PROTESTS

As a second generation Chinese American, my nascent understanding of this country was an amalgamation of utopic American ideologies: the American Dream, the wonderful melting pot of America, a healed society post-civil rights movement.

And growing up, I didn’t feel like I had the agency to question that. Rather, I was socialized to lay low, respect law and order, and not cause any trouble. Basically, to be a “good minority.” I was raised to see American society not as something to change or improve, but rather as something to succeed within.

Yet, even after generations of peaceful protests and incendiary rebellions, this country’s troubling history still has not led us to the post-racial society that is so readily peddled and so fatally wrong. There still is no justice.

So when I think about the impact of these protests, I think about the power they have in disrupting and dispelling those utopic American ideologies. They challenge the fallacious narratives many of us were raised with. They force us to confront the unpleasant inequalities built into the bones of this country.

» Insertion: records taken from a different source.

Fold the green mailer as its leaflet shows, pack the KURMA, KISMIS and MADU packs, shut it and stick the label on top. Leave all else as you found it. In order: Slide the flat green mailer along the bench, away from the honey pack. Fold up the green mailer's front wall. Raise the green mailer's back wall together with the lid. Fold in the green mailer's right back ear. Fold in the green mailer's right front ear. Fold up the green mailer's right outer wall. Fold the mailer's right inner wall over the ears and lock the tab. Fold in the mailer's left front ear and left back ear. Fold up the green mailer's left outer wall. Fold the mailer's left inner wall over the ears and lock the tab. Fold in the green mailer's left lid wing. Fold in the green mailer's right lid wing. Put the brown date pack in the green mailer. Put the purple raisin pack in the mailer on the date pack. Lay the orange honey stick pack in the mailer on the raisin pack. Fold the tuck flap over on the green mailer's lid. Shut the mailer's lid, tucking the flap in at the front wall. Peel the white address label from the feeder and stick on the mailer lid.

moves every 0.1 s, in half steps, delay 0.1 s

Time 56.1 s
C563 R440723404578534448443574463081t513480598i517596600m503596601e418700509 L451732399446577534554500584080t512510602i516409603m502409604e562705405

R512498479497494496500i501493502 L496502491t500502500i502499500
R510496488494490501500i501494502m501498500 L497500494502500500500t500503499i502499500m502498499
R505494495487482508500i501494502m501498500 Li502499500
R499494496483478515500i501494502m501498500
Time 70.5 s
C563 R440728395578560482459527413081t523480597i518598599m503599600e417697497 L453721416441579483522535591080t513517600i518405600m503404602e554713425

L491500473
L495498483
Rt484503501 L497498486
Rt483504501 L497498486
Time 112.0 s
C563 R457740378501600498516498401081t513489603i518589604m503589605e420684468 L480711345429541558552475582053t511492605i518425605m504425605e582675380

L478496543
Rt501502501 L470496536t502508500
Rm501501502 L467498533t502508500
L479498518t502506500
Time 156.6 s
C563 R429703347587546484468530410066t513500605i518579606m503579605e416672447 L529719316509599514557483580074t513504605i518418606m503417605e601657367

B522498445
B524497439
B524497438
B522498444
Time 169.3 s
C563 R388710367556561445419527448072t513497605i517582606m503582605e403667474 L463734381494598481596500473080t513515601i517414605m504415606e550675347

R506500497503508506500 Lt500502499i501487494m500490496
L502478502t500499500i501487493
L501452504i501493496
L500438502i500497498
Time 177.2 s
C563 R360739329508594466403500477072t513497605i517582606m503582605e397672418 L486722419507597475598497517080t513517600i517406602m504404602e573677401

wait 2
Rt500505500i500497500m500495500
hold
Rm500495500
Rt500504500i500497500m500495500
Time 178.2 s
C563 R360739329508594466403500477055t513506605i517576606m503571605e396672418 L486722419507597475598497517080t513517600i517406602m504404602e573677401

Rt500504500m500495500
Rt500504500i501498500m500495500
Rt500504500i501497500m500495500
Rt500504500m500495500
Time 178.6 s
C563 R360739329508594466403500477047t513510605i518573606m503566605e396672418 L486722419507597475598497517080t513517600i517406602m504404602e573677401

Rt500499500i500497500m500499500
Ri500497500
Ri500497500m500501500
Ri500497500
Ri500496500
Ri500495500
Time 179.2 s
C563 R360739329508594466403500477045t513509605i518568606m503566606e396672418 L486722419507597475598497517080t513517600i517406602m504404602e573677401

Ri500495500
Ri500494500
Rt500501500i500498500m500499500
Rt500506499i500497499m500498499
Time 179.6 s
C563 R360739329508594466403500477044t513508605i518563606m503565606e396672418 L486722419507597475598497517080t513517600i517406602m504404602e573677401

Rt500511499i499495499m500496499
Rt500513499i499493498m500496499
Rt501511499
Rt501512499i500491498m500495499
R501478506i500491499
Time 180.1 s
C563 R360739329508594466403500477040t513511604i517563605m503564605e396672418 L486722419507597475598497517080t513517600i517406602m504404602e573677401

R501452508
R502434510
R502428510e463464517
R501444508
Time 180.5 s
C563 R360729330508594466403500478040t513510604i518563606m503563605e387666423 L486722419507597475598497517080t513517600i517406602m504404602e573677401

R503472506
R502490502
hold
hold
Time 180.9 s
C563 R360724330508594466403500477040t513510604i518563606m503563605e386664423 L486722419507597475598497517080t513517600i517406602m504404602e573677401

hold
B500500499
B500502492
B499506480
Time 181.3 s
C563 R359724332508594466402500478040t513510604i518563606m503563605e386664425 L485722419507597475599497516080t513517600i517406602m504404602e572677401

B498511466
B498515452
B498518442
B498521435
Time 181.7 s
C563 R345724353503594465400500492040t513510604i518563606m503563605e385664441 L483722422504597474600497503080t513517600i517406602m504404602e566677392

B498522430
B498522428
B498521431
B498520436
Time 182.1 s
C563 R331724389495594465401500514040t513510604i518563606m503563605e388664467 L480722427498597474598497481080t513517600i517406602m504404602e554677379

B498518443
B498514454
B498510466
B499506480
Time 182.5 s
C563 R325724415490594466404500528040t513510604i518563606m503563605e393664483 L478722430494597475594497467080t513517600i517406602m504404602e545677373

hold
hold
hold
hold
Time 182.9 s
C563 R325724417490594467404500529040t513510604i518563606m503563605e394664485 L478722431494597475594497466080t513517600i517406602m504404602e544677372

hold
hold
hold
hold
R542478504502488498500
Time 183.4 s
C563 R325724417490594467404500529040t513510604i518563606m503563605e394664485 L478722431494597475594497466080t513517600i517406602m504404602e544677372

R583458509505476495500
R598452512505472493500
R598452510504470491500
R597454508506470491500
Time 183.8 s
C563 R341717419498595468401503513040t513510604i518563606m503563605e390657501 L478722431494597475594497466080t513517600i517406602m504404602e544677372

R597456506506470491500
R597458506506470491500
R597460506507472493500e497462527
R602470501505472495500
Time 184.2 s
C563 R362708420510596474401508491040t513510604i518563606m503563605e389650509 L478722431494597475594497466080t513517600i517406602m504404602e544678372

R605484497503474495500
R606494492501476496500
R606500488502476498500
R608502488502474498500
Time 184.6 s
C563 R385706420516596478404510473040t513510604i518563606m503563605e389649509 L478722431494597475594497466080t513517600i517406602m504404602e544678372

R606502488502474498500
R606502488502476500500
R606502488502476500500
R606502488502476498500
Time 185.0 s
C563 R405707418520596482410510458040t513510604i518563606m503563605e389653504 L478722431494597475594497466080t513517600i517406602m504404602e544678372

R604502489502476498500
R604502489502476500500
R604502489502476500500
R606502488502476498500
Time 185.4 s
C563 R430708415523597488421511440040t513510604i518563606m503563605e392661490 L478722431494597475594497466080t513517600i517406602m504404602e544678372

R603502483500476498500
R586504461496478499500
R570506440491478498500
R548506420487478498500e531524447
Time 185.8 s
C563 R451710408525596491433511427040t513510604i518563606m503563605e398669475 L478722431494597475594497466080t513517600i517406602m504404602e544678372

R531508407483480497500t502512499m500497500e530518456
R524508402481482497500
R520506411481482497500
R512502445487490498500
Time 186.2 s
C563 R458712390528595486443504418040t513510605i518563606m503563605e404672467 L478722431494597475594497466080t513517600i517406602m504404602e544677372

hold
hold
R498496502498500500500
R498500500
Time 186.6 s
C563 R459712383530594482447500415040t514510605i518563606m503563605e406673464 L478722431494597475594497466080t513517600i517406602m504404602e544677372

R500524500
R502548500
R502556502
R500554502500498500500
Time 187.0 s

They force us to recognize how our society and our institutions continue to fail and murder our Black and Brown communities. And they force us to have hard conversations about race—with ourselves, and with our communities.

The murders of George Floyd, Breonna Taylor, Ahmaud Arbery, Manuel Ellis, Rayshard Brooks, and countless others were never just isolated incidents divorced from race. They are the intended outcomes of this country. America was built and continues to run on white supremacy and anti-blackness. And we are socialized to be complicit with—or worse, become arbiters of—that institutionalized inequality.

There is so much to say, and so much that has already been said over several generations, to the point where it feels beyond frustrating that there is still no justice.  But silence is deadly, and inaction is irresponsible. There is a lot to be angry about, and until there is revolutionary change and justice, we must continue to speak out, and fight back.